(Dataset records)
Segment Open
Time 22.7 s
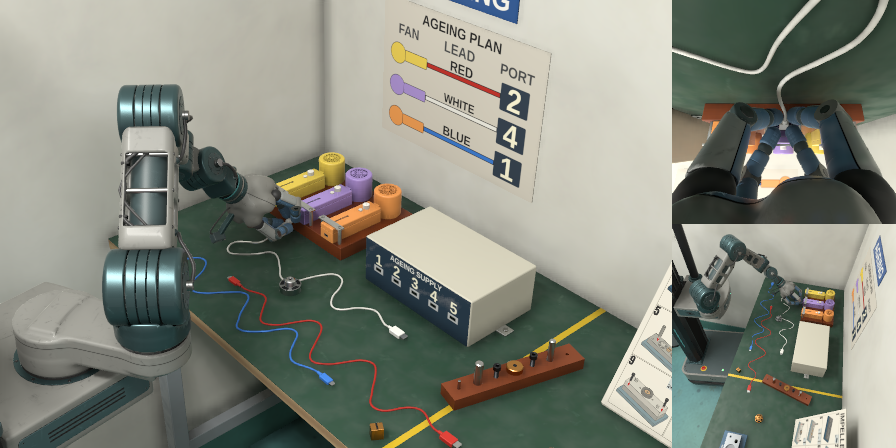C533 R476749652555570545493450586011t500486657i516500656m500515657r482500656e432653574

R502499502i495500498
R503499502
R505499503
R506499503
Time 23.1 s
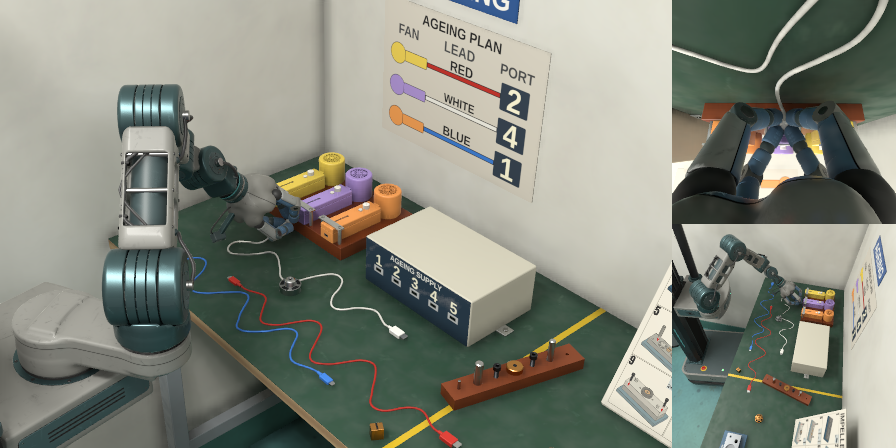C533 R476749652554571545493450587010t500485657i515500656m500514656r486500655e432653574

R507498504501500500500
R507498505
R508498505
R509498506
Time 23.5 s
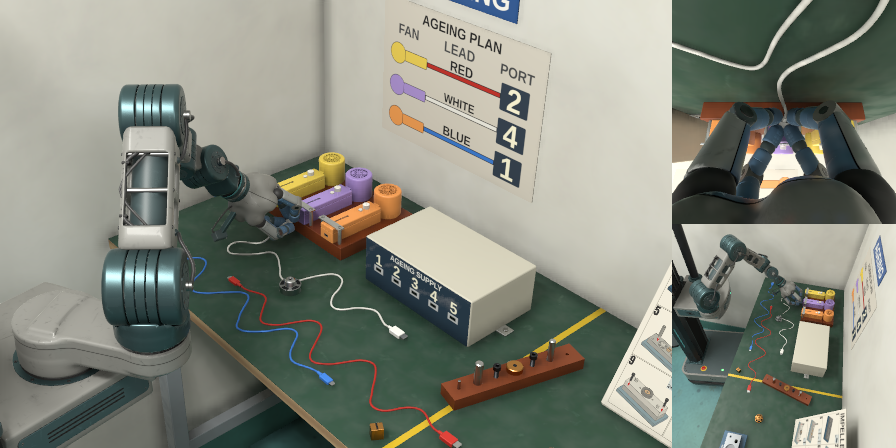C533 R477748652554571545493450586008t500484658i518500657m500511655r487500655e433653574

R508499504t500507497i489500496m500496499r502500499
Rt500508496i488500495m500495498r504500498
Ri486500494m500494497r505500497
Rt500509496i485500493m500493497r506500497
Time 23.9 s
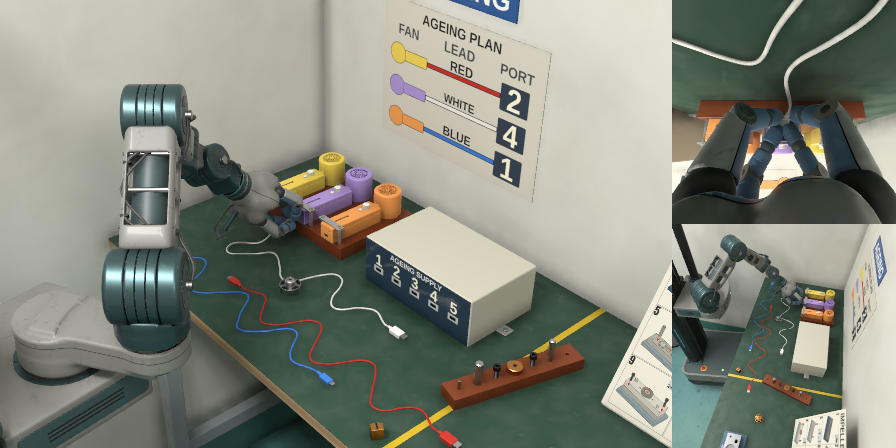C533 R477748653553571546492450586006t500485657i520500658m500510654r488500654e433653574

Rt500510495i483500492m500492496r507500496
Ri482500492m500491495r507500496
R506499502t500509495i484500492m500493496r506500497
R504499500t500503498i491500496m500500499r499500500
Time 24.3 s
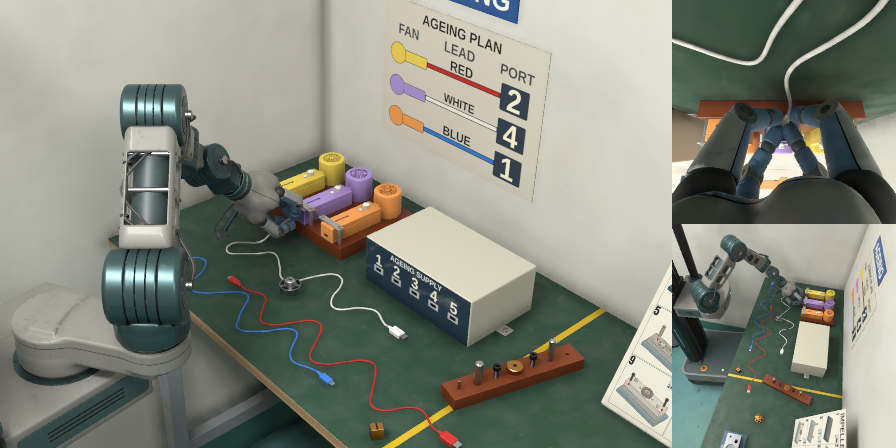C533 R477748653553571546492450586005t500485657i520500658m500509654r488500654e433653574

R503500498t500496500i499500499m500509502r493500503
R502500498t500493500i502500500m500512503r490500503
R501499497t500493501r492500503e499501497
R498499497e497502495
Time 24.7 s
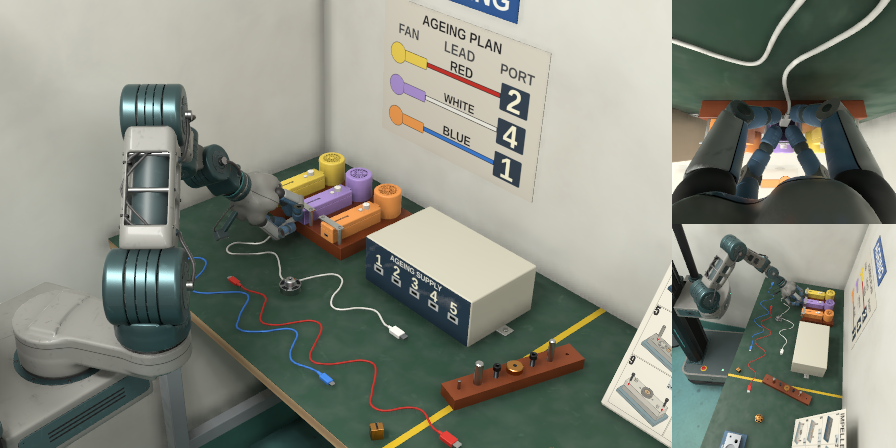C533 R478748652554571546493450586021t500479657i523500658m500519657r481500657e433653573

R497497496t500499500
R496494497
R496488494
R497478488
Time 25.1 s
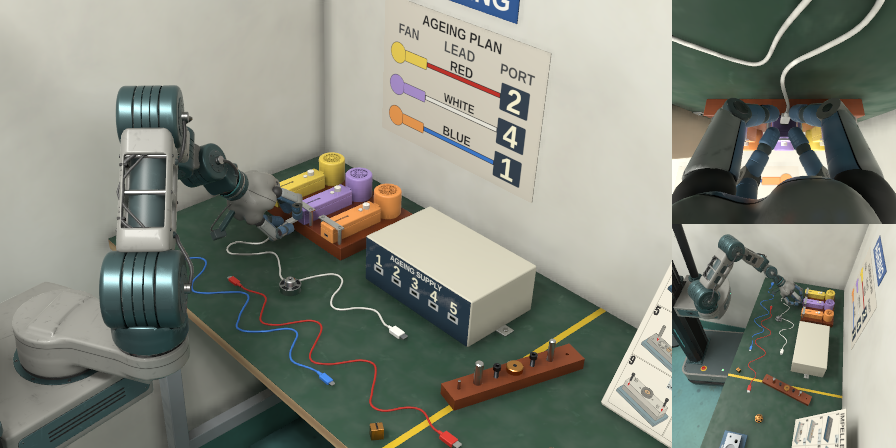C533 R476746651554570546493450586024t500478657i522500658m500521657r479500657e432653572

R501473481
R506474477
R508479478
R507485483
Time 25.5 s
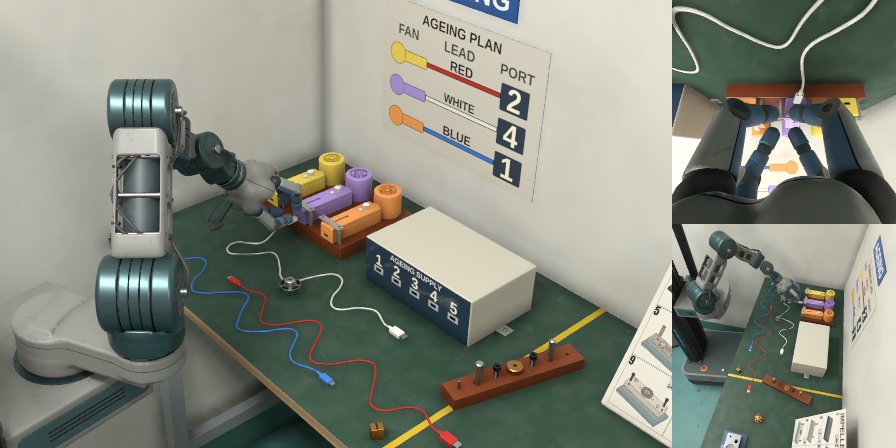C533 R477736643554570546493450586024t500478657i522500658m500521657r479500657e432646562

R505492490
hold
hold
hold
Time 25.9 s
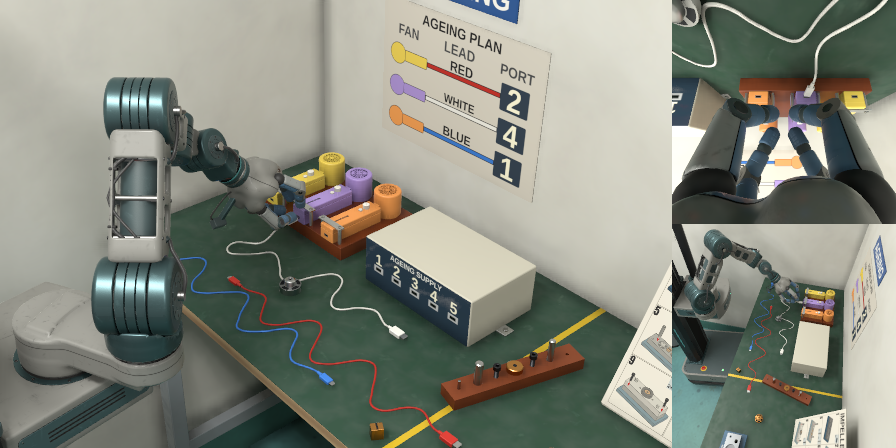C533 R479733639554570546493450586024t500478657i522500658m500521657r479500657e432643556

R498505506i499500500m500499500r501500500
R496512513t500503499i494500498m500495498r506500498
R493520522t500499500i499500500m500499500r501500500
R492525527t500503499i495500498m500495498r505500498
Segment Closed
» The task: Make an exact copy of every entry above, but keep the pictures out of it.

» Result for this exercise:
Time 22.7 s
C533 R476749652555570545493450586011t500486657i516500656m500515657r482500656e432653574

R502499502i495500498
R503499502
R505499503
R506499503
Time 23.1 s
C533 R476749652554571545493450587010t500485657i515500656m500514656r486500655e432653574

R507498504501500500500
R507498505
R508498505
R509498506
Time 23.5 s
C533 R477748652554571545493450586008t500484658i518500657m500511655r487500655e433653574

R508499504t500507497i489500496m500496499r502500499
Rt500508496i488500495m500495498r504500498
Ri486500494m500494497r505500497
Rt500509496i485500493m500493497r506500497
Time 23.9 s
C533 R477748653553571546492450586006t500485657i520500658m500510654r488500654e433653574

Rt500510495i483500492m500492496r507500496
Ri482500492m500491495r507500496
R506499502t500509495i484500492m500493496r506500497
R504499500t500503498i491500496m500500499r499500500
Time 24.3 s
C533 R477748653553571546492450586005t500485657i520500658m500509654r488500654e433653574

R503500498t500496500i499500499m500509502r493500503
R502500498t500493500i502500500m500512503r490500503
R501499497t500493501r492500503e499501497
R498499497e497502495
Time 24.7 s
C533 R478748652554571546493450586021t500479657i523500658m500519657r481500657e433653573

R497497496t500499500
R496494497
R496488494
R497478488
Time 25.1 s
C533 R476746651554570546493450586024t500478657i522500658m500521657r479500657e432653572

R501473481
R506474477
R508479478
R507485483
Time 25.5 s
C533 R477736643554570546493450586024t500478657i522500658m500521657r479500657e432646562

R505492490
hold
hold
hold
Time 25.9 s
C533 R479733639554570546493450586024t500478657i522500658m500521657r479500657e432643556

R498505506i499500500m500499500r501500500
R496512513t500503499i494500498m500495498r506500498
R493520522t500499500i499500500m500499500r501500500
R492525527t500503499i495500498m500495498r505500498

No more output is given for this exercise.